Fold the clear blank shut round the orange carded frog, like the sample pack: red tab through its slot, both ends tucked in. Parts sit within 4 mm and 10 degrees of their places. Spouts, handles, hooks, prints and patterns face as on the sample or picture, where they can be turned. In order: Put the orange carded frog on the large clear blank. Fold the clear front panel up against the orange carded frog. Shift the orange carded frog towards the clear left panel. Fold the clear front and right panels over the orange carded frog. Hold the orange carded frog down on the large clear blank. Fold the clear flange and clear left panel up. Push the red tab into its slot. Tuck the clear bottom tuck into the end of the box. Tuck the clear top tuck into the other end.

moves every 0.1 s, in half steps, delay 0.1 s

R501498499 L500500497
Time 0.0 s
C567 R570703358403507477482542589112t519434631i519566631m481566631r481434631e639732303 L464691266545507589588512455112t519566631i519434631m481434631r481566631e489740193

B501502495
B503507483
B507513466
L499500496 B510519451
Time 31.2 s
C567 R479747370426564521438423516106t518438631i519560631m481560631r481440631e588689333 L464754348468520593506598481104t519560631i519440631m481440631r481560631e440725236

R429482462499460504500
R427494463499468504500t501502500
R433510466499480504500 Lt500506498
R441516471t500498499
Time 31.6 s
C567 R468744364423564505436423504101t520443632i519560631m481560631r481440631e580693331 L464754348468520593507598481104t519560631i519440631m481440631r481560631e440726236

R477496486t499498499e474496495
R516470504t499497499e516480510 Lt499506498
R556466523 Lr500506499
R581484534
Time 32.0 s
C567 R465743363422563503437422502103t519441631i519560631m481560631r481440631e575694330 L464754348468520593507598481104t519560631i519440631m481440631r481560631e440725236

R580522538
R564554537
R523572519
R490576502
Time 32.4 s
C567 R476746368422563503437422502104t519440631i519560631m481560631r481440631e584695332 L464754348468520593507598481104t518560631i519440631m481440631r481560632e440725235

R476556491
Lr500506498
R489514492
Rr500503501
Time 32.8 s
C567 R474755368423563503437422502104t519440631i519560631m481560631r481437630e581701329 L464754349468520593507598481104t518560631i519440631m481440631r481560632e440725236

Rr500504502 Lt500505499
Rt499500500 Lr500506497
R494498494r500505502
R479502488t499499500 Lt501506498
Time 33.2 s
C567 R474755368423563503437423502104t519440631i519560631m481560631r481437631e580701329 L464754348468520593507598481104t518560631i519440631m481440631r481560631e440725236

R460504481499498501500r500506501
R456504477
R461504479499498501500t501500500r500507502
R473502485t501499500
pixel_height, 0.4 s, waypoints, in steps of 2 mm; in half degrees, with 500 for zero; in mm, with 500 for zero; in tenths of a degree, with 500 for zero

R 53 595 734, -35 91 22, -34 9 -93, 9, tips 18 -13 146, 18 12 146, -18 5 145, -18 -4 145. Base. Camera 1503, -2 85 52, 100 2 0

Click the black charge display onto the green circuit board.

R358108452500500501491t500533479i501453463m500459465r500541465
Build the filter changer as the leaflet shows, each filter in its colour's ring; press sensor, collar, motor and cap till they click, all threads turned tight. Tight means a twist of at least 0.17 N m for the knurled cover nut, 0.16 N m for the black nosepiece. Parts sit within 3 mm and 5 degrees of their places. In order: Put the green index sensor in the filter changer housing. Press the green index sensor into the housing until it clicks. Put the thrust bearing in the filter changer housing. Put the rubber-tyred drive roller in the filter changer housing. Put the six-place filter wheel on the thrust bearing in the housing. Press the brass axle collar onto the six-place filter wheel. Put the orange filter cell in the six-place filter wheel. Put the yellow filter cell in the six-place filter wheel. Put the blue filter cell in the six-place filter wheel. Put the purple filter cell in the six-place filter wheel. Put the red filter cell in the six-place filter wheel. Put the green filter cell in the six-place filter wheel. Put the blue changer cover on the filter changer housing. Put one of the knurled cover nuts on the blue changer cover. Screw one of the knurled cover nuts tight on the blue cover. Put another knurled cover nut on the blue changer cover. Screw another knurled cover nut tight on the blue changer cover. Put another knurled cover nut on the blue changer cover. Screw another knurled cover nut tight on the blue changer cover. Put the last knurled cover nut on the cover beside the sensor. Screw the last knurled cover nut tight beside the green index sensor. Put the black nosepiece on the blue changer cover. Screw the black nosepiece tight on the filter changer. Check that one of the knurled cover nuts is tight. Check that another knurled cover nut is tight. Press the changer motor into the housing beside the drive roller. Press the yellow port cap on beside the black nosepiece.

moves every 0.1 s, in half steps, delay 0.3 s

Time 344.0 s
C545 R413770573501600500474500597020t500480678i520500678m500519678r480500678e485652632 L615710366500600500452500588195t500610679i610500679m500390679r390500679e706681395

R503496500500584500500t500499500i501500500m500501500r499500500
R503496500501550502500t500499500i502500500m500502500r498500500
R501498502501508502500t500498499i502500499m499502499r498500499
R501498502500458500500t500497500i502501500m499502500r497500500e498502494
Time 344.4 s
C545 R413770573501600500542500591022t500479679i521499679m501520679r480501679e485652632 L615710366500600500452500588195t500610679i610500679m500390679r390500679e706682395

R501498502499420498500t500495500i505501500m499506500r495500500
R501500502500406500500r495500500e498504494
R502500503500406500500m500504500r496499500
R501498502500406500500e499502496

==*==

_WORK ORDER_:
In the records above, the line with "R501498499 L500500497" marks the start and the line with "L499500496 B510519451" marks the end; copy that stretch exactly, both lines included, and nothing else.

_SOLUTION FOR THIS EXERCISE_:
R501498499 L500500497
Time 0.0 s
C567 R570703358403507477482542589112t519434631i519566631m481566631r481434631e639732303 L464691266545507589588512455112t519566631i519434631m481434631r481566631e489740193

B501502495
B503507483
B507513466
L499500496 B510519451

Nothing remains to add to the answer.